As I blogged about some time ago, I decided to spend some time learning and comparing various version control systems (VCSes for short). Of course, there are many version control system comparisons out there already, and I’ve read countless other sources as well (blogs, articles + comments, archived mailing list messages found in random google searches, etc.). While some of these sources have very interesting information, they still don’t answer all the questions I had; in fact, even the types of comparisons typically performed in these comparisons don’t cover everything I wanted to see. Here are some of the questions I have been considering:
- What are the most important VCSes to consider?
- Why are VCSes hard to learn? If someone learns one VCS, how much lower is their learning curve for switching to another?
- What are the most common pitfalls that users experience with each of the major VCSes? Are there similarities across systems in the mistakes that users make?
- Why are some systems more widely adopted than others? Are there certain qualities that make some systems more likely to be adopted by certain groups and less likely by others?
- Why do some users of inherently centralized systems claim that “distributed”[1] systems are harder to learn? Why do users of distributed systems claim that they are *not* harder to learn? Why are there similar questions between the various “distributed” systems?
- Which VCS is the “best” for a given individual/group? More importantly, what are the important criteria and where do various VCSes shine?
- Why is there so much misunderstanding between users of different systems?
- To what extent does the truism that “all software sucks” apply to VCSes?
- Typical stuff: Which is the fastest at operation X (and by how much)? Which provides the most useful output (why is it more useful)? Which has the best add-ons? Which has the most relevant features? Which has the best documentation (how much better is it)? Which has killer features missing in others? etc.
I’m still far from answering all of them. However, I have learned a few things, and I figured it’d be a useful exercise to bore everyone to death by writing up some of my thoughts on the subject. So I’ll be doing that occasionally. Some of the things I write up will have comparisons similar to what you’d see elsewhere (but with my own slant which focuses on what seems relevant to me), while a few will analyze the subject from an angle different than what I have been able to find in other comparisons. I have a few posts mostly written up already, and may find time to write up a couple more after those.
Obvious Disclaimers: I’m no expert and am additionally error-prone, so I’ll likely make mistakes in my posts. I also won’t make any claims to be objective, as I don’t think it’s even possible to fully achieve. I will aim to be “reasonably” objective…but note that I have an opinion that placing too high a priority on objectivity makes it impossible to achieve much of the full usefulness of a comparison, limiting what “reasonable” can mean.
[1] As I have mentioned before, I think this is a somewhat misleading term; unfortunately, I don’t have a good replacement. Maybe something like “multi-centered”?
If you are looking for a term other than “Distributed”, “Decentralised” is another term often used to describe DVCS’s.

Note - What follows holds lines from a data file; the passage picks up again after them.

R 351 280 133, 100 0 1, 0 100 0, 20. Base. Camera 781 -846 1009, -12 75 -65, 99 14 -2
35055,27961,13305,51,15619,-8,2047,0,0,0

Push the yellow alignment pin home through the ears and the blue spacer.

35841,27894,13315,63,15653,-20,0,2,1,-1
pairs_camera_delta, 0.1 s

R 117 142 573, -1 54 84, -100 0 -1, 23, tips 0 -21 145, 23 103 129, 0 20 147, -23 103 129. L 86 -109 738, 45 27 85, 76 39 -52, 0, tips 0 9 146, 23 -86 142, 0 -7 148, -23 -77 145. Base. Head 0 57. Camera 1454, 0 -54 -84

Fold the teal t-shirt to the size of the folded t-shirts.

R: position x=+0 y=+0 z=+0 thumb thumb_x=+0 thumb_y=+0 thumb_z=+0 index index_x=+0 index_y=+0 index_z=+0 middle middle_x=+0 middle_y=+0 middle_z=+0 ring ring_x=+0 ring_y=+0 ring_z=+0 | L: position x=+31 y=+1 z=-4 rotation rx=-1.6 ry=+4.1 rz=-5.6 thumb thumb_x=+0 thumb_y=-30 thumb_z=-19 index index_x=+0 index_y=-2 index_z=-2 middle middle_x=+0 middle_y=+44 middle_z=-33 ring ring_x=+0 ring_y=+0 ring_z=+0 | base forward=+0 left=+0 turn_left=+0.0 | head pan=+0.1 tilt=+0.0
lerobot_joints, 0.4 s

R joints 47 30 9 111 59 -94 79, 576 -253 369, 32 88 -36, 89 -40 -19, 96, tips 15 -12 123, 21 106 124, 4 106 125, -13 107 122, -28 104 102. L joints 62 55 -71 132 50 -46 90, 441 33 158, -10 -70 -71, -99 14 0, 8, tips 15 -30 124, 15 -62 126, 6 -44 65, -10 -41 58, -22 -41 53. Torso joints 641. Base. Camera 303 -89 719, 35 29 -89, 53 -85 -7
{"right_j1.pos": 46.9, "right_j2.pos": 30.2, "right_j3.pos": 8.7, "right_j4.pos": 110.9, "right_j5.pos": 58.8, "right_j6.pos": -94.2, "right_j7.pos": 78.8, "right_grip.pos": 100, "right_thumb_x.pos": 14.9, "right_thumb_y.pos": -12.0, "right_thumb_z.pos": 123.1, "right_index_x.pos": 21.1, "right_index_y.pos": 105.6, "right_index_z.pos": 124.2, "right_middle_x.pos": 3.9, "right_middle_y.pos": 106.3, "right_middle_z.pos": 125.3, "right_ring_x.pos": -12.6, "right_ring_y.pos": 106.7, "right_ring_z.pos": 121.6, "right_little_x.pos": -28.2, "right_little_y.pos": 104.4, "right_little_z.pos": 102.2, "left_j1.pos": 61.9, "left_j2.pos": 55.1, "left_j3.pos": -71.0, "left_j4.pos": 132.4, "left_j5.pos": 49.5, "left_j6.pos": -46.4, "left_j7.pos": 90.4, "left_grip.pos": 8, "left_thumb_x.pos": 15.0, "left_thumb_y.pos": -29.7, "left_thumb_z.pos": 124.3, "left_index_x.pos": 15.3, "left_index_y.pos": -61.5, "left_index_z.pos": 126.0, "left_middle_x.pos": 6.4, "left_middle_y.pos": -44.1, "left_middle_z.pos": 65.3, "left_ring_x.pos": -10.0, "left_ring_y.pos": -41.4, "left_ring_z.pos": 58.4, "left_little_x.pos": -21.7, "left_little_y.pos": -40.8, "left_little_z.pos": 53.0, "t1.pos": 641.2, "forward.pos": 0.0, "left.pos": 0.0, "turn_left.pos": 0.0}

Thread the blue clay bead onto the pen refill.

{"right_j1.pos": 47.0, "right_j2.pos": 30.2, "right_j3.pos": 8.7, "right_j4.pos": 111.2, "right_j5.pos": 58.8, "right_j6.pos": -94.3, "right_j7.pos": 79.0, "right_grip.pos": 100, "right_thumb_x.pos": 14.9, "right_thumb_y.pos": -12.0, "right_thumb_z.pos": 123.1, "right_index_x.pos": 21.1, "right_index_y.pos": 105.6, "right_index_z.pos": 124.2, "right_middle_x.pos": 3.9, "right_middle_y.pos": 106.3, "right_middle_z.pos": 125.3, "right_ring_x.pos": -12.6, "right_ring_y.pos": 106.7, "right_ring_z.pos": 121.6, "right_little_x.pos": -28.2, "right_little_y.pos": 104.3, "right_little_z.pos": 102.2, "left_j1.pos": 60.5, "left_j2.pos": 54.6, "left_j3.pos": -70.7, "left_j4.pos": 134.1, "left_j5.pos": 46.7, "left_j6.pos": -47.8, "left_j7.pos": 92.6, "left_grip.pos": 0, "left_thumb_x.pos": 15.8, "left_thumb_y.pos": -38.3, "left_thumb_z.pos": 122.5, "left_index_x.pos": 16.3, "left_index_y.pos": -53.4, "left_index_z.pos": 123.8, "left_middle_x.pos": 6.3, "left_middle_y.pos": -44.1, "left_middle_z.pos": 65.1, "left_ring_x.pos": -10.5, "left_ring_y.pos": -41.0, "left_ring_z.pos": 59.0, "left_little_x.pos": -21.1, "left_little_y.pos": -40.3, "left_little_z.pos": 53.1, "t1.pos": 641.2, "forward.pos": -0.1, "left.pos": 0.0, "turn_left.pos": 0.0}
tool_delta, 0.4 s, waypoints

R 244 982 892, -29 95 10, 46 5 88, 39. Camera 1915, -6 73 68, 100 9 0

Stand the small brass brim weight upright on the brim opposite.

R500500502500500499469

That said, I am not sure why you think it is misleading to describe them as distributed. If I branch off your work and start hacking, there now exists a distributed revision graph where some nodes only exist on my system and some only exist on yours. A distributed VCS allows both parties to extend the revision graph without causing problems should they decide to merge from one another.
Compare this with cloning a Subversion repository and making independent commits to the two copies. You will end up with revisions that have the same “name” but different content, so you can’t really think of the two repositories as a single revision graph.
There’s two things that came to my mind when reading this entry, I’ll just braindump them here.
The first is that your text focuses on “what VCS is best for a given group”. It might be more interesting to ask “what group is best for a given VCS”. Or maybe you should look at how changing a VCS transformed a group? I don’t know, it jsut seems to me that you see the group as static, even though a lot of its behavior may be influenced by its choice of VCS.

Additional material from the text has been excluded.